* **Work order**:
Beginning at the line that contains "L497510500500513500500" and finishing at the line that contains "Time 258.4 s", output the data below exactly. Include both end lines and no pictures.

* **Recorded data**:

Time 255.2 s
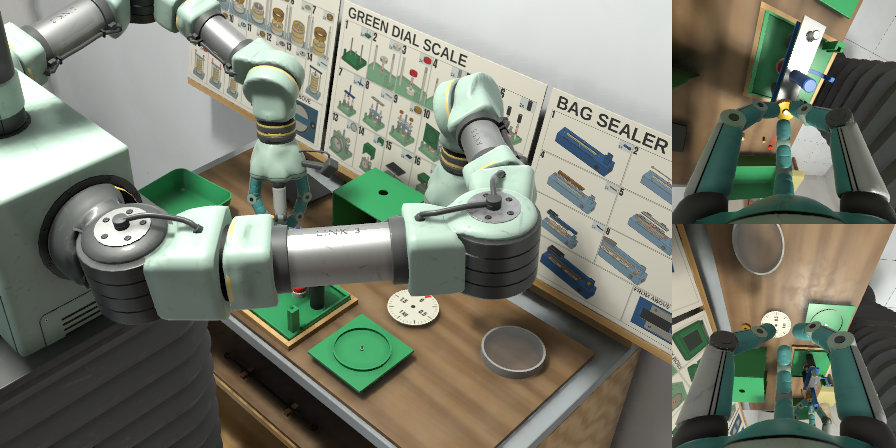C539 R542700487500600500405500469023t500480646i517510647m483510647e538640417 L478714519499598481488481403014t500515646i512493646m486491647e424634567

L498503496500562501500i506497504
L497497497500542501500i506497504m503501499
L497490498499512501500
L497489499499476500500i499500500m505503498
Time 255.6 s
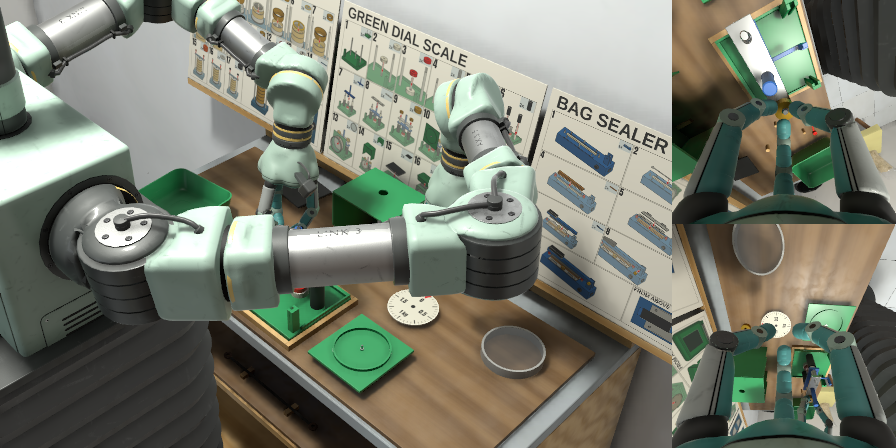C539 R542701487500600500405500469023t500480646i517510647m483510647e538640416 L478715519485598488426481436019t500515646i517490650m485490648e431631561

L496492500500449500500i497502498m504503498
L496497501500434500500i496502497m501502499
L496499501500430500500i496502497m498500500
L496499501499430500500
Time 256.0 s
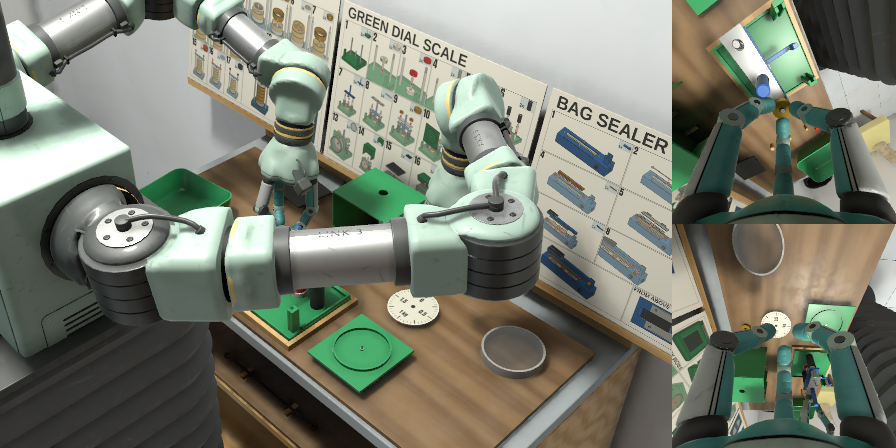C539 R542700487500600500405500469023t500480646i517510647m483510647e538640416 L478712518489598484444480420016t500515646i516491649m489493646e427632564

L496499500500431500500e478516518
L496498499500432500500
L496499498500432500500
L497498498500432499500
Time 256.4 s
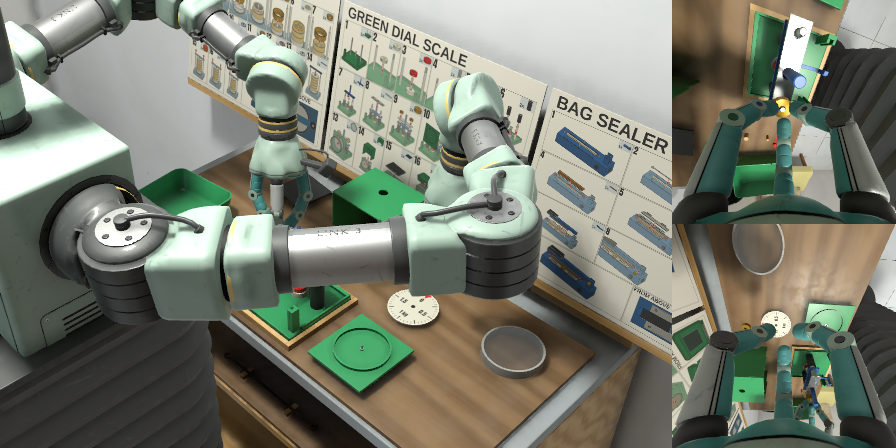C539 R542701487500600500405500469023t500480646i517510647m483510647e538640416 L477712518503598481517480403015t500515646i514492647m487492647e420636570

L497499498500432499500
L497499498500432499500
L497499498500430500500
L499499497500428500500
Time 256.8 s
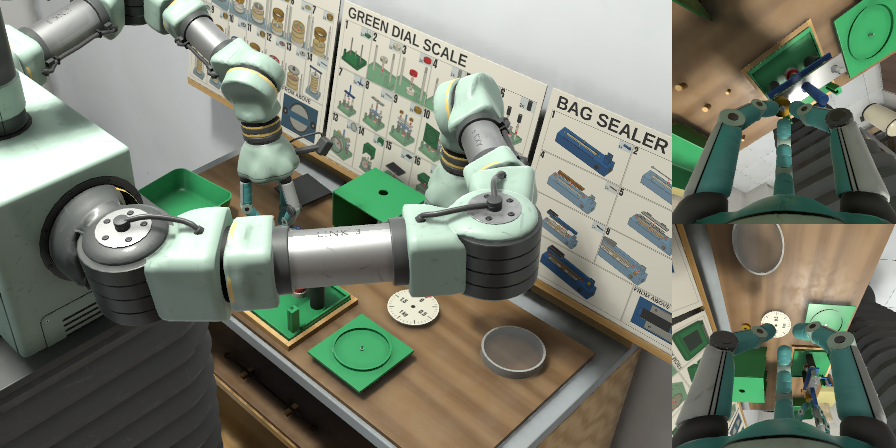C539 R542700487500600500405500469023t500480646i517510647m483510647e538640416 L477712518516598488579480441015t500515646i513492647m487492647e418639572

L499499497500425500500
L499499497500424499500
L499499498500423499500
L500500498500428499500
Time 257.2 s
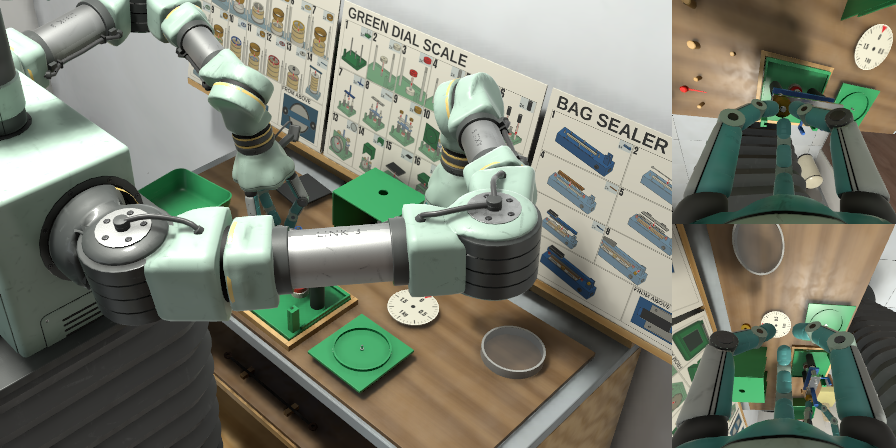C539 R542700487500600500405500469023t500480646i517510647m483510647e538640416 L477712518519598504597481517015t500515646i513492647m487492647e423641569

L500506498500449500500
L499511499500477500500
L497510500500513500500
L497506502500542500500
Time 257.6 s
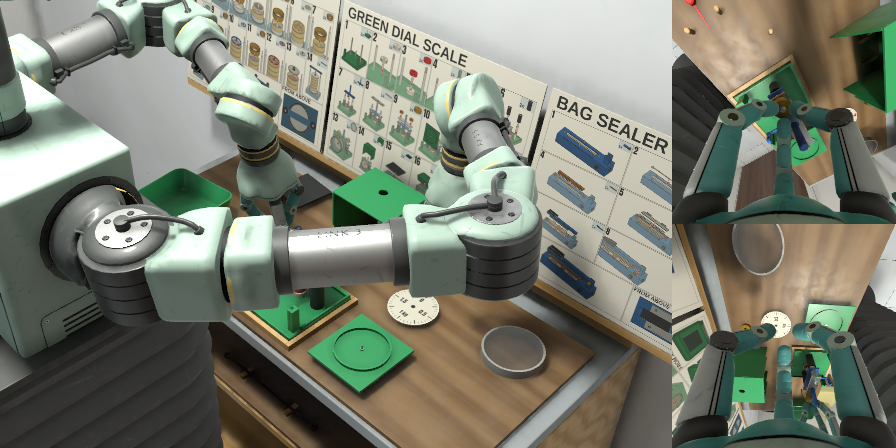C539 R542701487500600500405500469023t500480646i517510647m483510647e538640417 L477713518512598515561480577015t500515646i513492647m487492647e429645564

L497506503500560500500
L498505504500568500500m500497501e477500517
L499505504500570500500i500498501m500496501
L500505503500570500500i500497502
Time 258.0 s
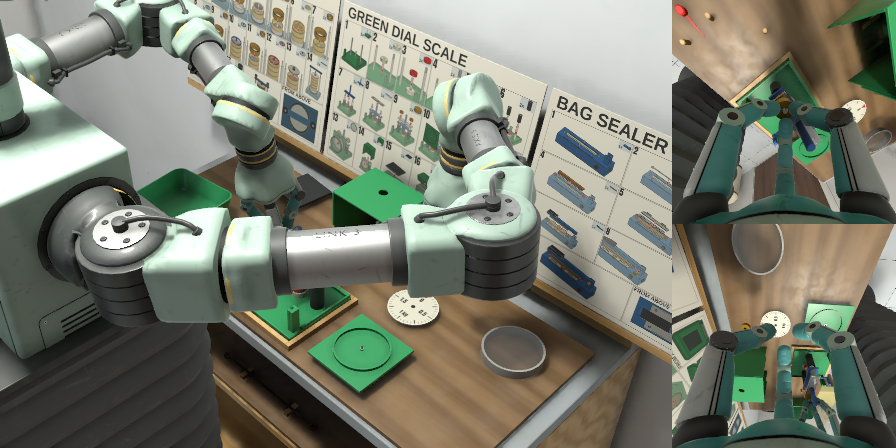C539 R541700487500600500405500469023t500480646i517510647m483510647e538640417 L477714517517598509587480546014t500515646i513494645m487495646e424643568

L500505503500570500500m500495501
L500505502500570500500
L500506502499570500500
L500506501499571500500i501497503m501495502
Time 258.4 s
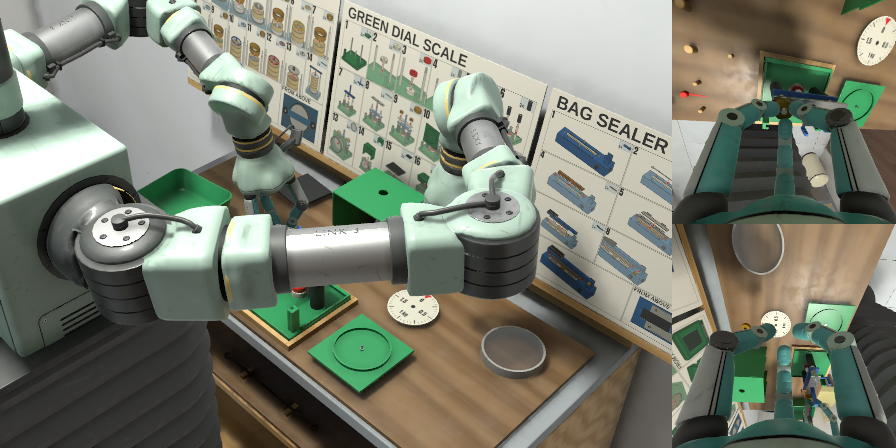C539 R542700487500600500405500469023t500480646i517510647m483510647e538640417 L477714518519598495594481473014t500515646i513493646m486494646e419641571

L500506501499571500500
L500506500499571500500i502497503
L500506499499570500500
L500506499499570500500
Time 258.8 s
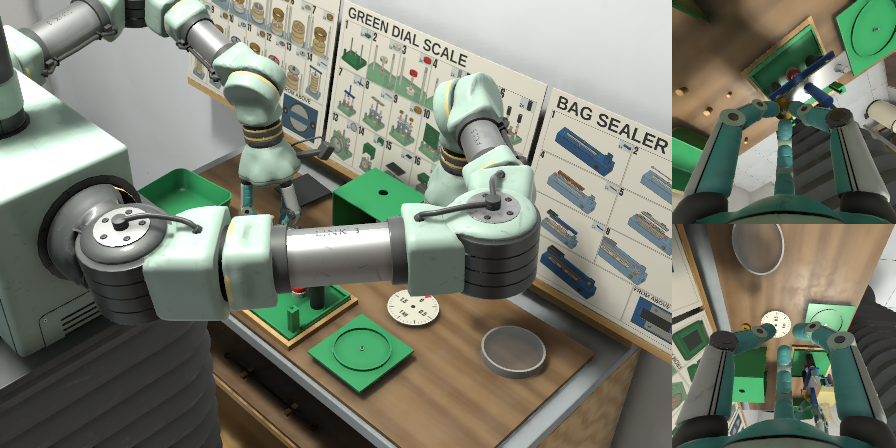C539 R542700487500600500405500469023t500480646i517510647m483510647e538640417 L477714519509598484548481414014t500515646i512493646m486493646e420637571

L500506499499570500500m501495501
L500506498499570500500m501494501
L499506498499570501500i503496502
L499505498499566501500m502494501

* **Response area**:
L497510500500513500500
L497506502500542500500
Time 257.6 s
C539 R542701487500600500405500469023t500480646i517510647m483510647e538640417 L477713518512598515561480577015t500515646i513492647m487492647e429645564

L497506503500560500500
L498505504500568500500m500497501e477500517
L499505504500570500500i500498501m500496501
L500505503500570500500i500497502
Time 258.0 s
C539 R541700487500600500405500469023t500480646i517510647m483510647e538640417 L477714517517598509587480546014t500515646i513494645m487495646e424643568

L500505503500570500500m500495501
L500505502500570500500
L500506502499570500500
L500506501499571500500i501497503m501495502
Time 258.4 s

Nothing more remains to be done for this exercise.